Still a CrossFit newbie, Ritchey’s greatest disadvantage is her lack of experience. She researches and practices diligently, studying videos of CrossFit athletes like Julie Foucher and 2012 repeat CrossFit Games Champion, Annie Thorisdottir.

“I noticed that the girls who did the butterfly (kip) were way faster than the girls just doing (standard) kipping,” she says. “So I was like, ‘I gotta get this before the Open.’ I worked on it for a week and then started doing 20 in a row. If I can’t do a skill, I will come in every day before class until it’s perfected.”

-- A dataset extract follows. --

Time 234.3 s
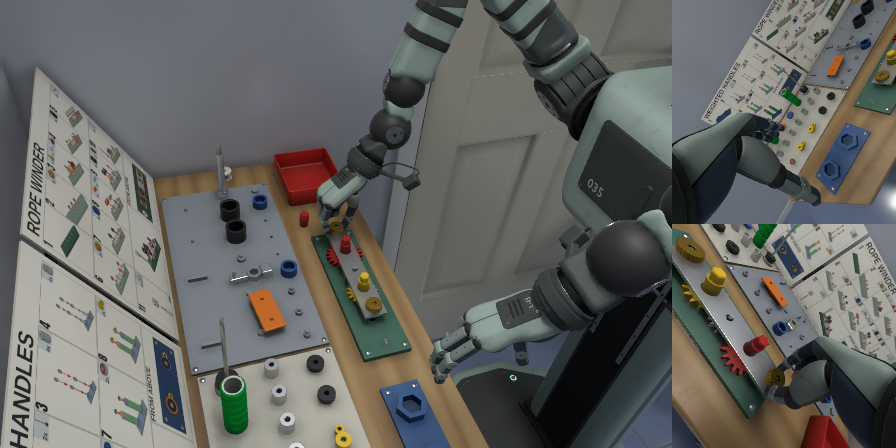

At only 4-foot-11, she also struggles with rowing. But if the erg were to be thrown in the mix, she says she’ll make up for lost time with efficiency elsewhere.

“I don’t think that’s gonna stop me from doing well,” she says. “I might be the last off the rower, but I won’t be the last off the pull-up bar.”

Two weeks before this year’s Open, Ritchey took another stab at Diane. This time, she completed it in 1:58 — just four seconds slower than the 1:54 set at last year’s Regionals by Annie Thorisdottir and Kristan Clever.

Even though she is about as CrossFit green as a competitor can get, Cebulski is confident Ritchey is ready to hold her own among the fittest of the Central East.

“She’s like a little pit bull,” he says. “She’s wired for competition.”